Here is a complete lunch featuring Chickpea Pancakes served with tomato chutney and sautéed asparagus spears. Chickpeas and their flour are popular in many Indian and Mediterranean dishes such as hummus, chana masala, curry, and falafel, and are also a staple in Spanish and Portuguese stews. Although commonly used in savory main dishes, chickpeas can also be ground into a paste for dough or batter.
The brunch plate for today’s recipe includes three main components: the Chickpea Pancakes, Tomato Chutney, and Sautéed Asparagus. This beautiful dish offers a perfect balance of sweet, spicy, and savory flavors, packed with nutrients to keep you energized all day.
The Chickpea Pancakes are light and aromatic with a slightly spicy bite, while the Tomato Chutney provides a hint of sweetness from coconut sugar. The fresh asparagus adds a bright, tangy touch that perfectly complements the overall dish.
You will enjoy this quick and distinctive trio recipe—an ideal sample for a wholesome brunch.
Chickpea Pancakes
Nutritional benefits: This dish is a great source of protein and minerals. It also supports weight loss by controlling appetite and moderating blood sugar levels due to its low glycemic index and slow carbohydrate absorption.
Ingredients
- For Chickpea Pancakes
- 3/4 cup gram or chickpea flour
- 1 fennel bulb (white part), finely minced
- 1/2 fresh coom green chili, finely minced
- a few sprigs of fresh coriander, finely minced
- 1 teaspoon dried pomegranate seeds, crushed (see note)
- 1/2 teaspoon cumin seeds
- 1/2 teaspoon ground coriander
- 1/4 teaspoon ground turmeric
- 1/2 teaspoon fenugreek seeds, crushed
- Red chili powder, to taste (optional)
- 1-2 tablespoon Sunflower oil
- For Tomato Chutney
- 50g golden raisins, soaked in water
- 100g ripe tomatoes, diced
- 1/4 thumb-sized fresh ginger root, finely grated
- 6 sprigs of fresh coriander
- 1 tablespoon sesame oil
- 1 tablespoon panch phoran (see note)
- 1 small dried red chili
- 1 tablespoon tomato purée
- 100g coconut/palm sugar
- 1 tablespoon apple cider vinegar
- 1/2 teaspoon ground coriander
- 1/4 teaspoon garam masala
- For Sautéed Asparagus
- 6 asparagus spears
- 2 tablespoon olive oil
- 1 tablespoon aged balsamic vinegar
- A pinch of salt
- A pinch of black pepper
Instructions
Chickpea Pancakes:
Toast the cumin seeds in a dry frying pan for about 5 minutes.

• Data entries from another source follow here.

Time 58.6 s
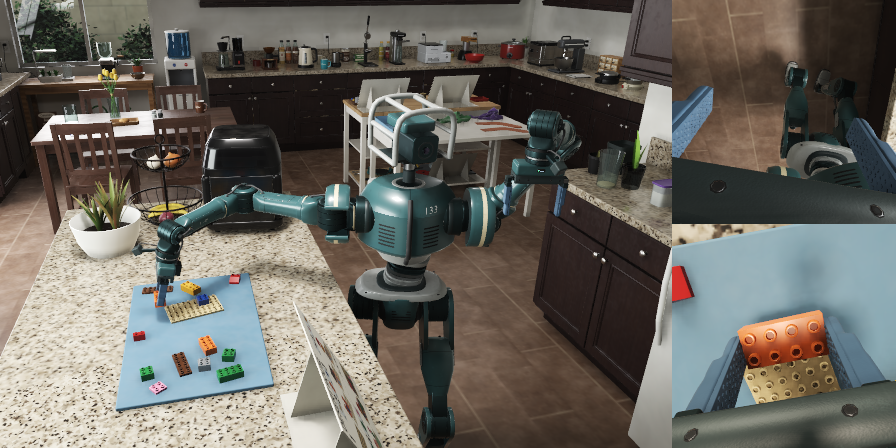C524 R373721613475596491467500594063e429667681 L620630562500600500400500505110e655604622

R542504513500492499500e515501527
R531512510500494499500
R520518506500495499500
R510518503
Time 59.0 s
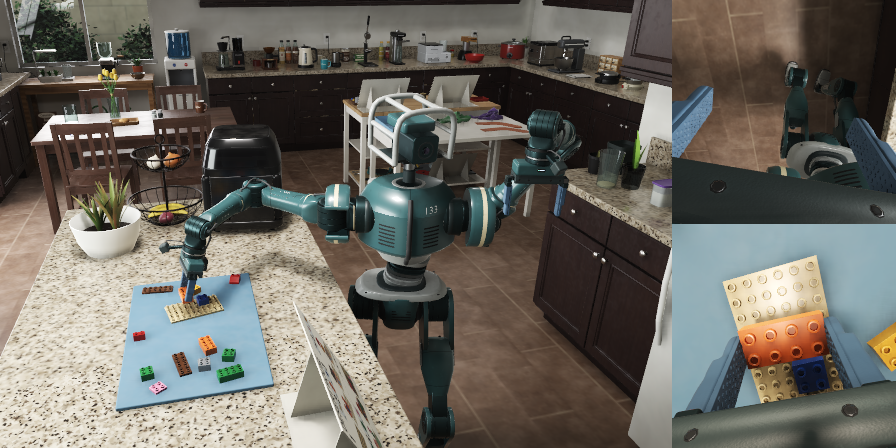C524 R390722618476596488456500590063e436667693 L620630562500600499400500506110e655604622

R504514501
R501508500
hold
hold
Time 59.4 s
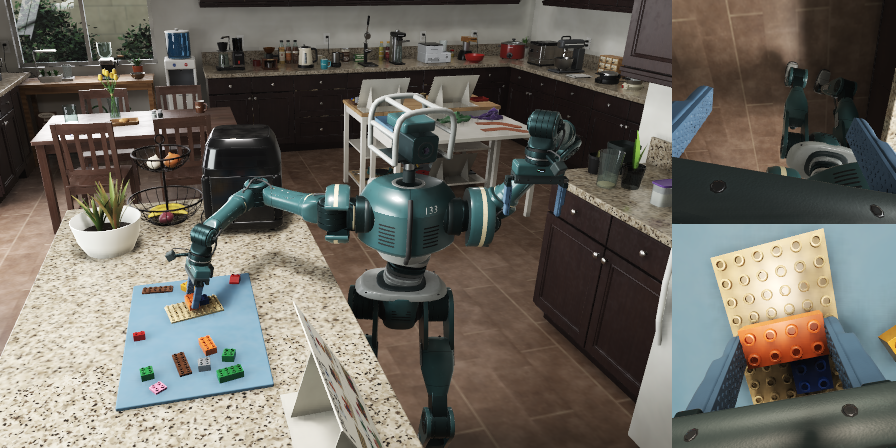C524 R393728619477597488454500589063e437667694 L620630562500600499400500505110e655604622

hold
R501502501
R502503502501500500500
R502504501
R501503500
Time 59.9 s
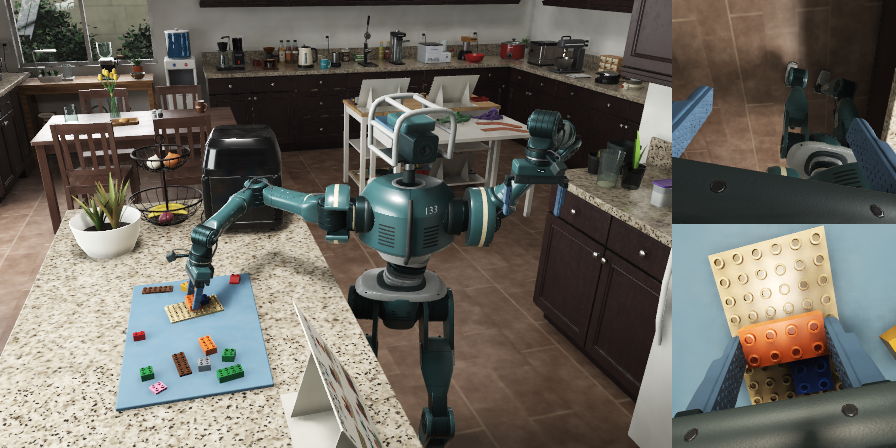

Transfer the toasted cumin seeds and mix with coriander, fennel, green chili, chickpea flour, and ground spices. Gradually add 220ml of water as needed to form a smooth batter; season with sea salt, black pepper, and red chili powder to taste.
Grease a large non-stick pan with a little sunflower oil, then cook one pancake at a time until the batter is used up. Stack the pancakes between layers of greaseproof paper until ready to serve.
Tomato Chutney:
Sauté the golden raisins on medium heat with sesame oil and set them aside.
Heat a bit more sesame oil in a pan over medium heat. Fry the Indian five-spice (panch phoran) until it crackles, then add the tomatoes, ginger, coriander leaves, the sautéed raisins, and the remaining ingredients.
Add salt and simmer for 20 minutes or until the chutney thickens.
Sautéed Asparagus:
Heat a pan over medium heat, add olive oil, and sauté the asparagus spears for 2-3 minutes. Sprinkle with salt and black pepper.
Garnish the asparagus with the tomato and raisin chutney and serve as a side dish to the pancakes.
Nutrition
-
369.0 Calories
-
48.8g Carbohydrates
-
0.0mg Cholesterol
-
16.9g Fat
-
11.3g Fiber
-
10.4g Protein
-
2.1g Saturated fat
-
123.0mg Sodium
-
17.1g Sugar
-
0.0g Trans fat
Notes
Tips: Panch phoran is an Indian blend of five spices, typically including cumin, fennel, fenugreek, mustard, and nigella seeds. There is also a Chinese version of five spices that uses cinnamon, fennel seed, star anise, cloves, and a variable fifth ingredient, often serving as a wild card alongside white pepper, Sichuan peppercorns, and ginger.